RGC after distal gastrectomy accounts for 1–2% of cases among all gastric cancers in Japan [4, 5]. RGC is rare and is commonly detected at an advanced stage, resulting in low rates of curative resection (38–40%) and consequently, a poor prognosis [6, 7]. In advanced RGC, the incidence of lymph node metastasis is high because the lymphatic vessels have been transected during the initial surgery in the remnant stomach [8]. Specially as stage III and IV RGC has a poor prognosis [6, 7], combination treatment of chemotherapy and surgery is necessary for advanced RGC, but no standard treatment guidelines are available.
Conversion surgery is an option for stage IV gastric cancer when distant metastases are controlled with chemotherapy; however, the feasibility and efficacy of conversion surgery for gastric cancer remain unclear [9]. Among patients undergoing conversion surgery, the presence of one non-curative factor before surgery and performing R0 resection are predictors of a favorable OS [10]. Accordingly, conversion surgery may result in further long-term survival of selected patients [9].
The Japan Clinical Oncology Group (JCOG) 0405 trial was a phase II clinical study of preoperative S-1 plus cisplatin (CDDP) chemotherapy for gastric cancer with PANs and/or bulky lymph node enlargement but no other distant metastases [11]. Gastrectomy with extended lymph node dissection including PAN was performed after S-1/CDDP chemotherapy. A subsequent analysis showed a 5-year survival rate of 52.7% with good prognosis [11]. According to the updated Japanese guidelines on gastric cancer [1], S-1/CDDP chemotherapy is the first-line treatment and the first-level recommendation for HER 2-negative patients. This regimen is highly emetic and requires adequate hydration to prevent renal toxicity [2].
SOX is less toxic and more convenient as the first-line treatment for advanced gastric cancer (G-SOX study), because it does not require forced hydration, unlike CDDP, compared to CS [3]. And SOX is an effective and feasible therapy for elderly patients with advanced gastric cancer and demonstrated favorable efficacy and safety compared with CS [12]; however, the patients who will benefit from conversion surgery after SOX remain unclear.
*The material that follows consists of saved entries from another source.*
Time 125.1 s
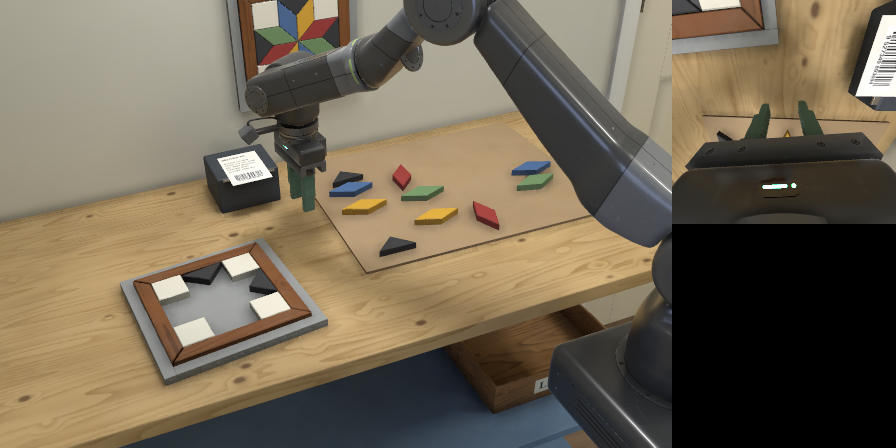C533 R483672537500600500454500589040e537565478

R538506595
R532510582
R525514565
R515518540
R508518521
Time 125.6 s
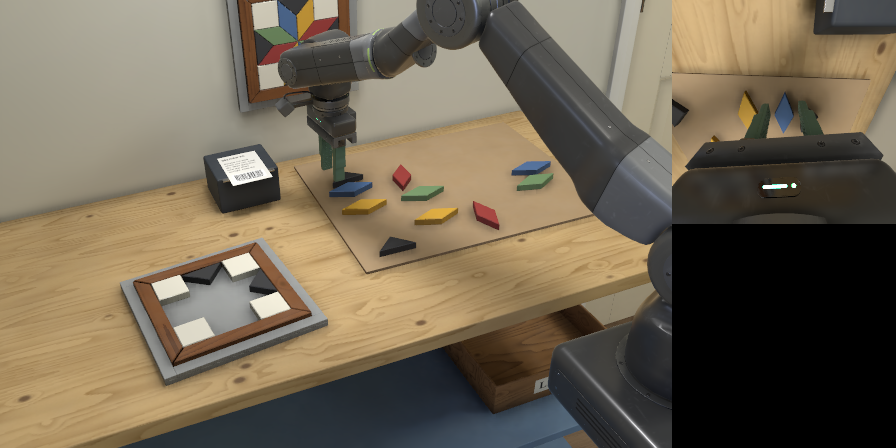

In this patient, we chose the SOX regimen because the patient was elderly and because the SOX regimen would help protect renal and cardiac function. The recommended dose of chemotherapy was reduced because the patient was elderly and had previously undergone gastrectomy.
CT revealed that PANs had decreased in size. Hence, we diagnosed that the patient achieved a partial response, but as the pathological specimens showed no cancer cells, we believed that the patient had experienced a complete pathological response. This case could not be diagnosed as a complete clinical response because the lymph node metastasis had not completely disappeared on CT, even after three courses of chemotherapy; however, the resected specimen demonstrated a complete pathological response. Thus, a complete response may be difficult for gastric cancer despite chemotherapy. Therefore, conversion therapy may be required to perform resection considering the preoperative diagnosis of metastasis.
While there have been reports of a complete pathological response after chemotherapy with CDDP, a complete pathological response after SOX chemotherapy is rare. This is the first case of advanced gastric cancer that was treated with total remnant gastrectomy after SOX chemotherapy. Thus, preoperative SOX with surgery might be an effective treatment strategy for gastric cancer with PAN metastasis.
In conclusion, we encountered a patient with advanced RGC with giant PAN who showed a complete pathological response and favorable outcome after SOX chemotherapy. The findings of this case suggest that conversion therapy with SOX chemotherapy may be one of the treatments that may result in long-term survival of patients with unresectable gastric cancer.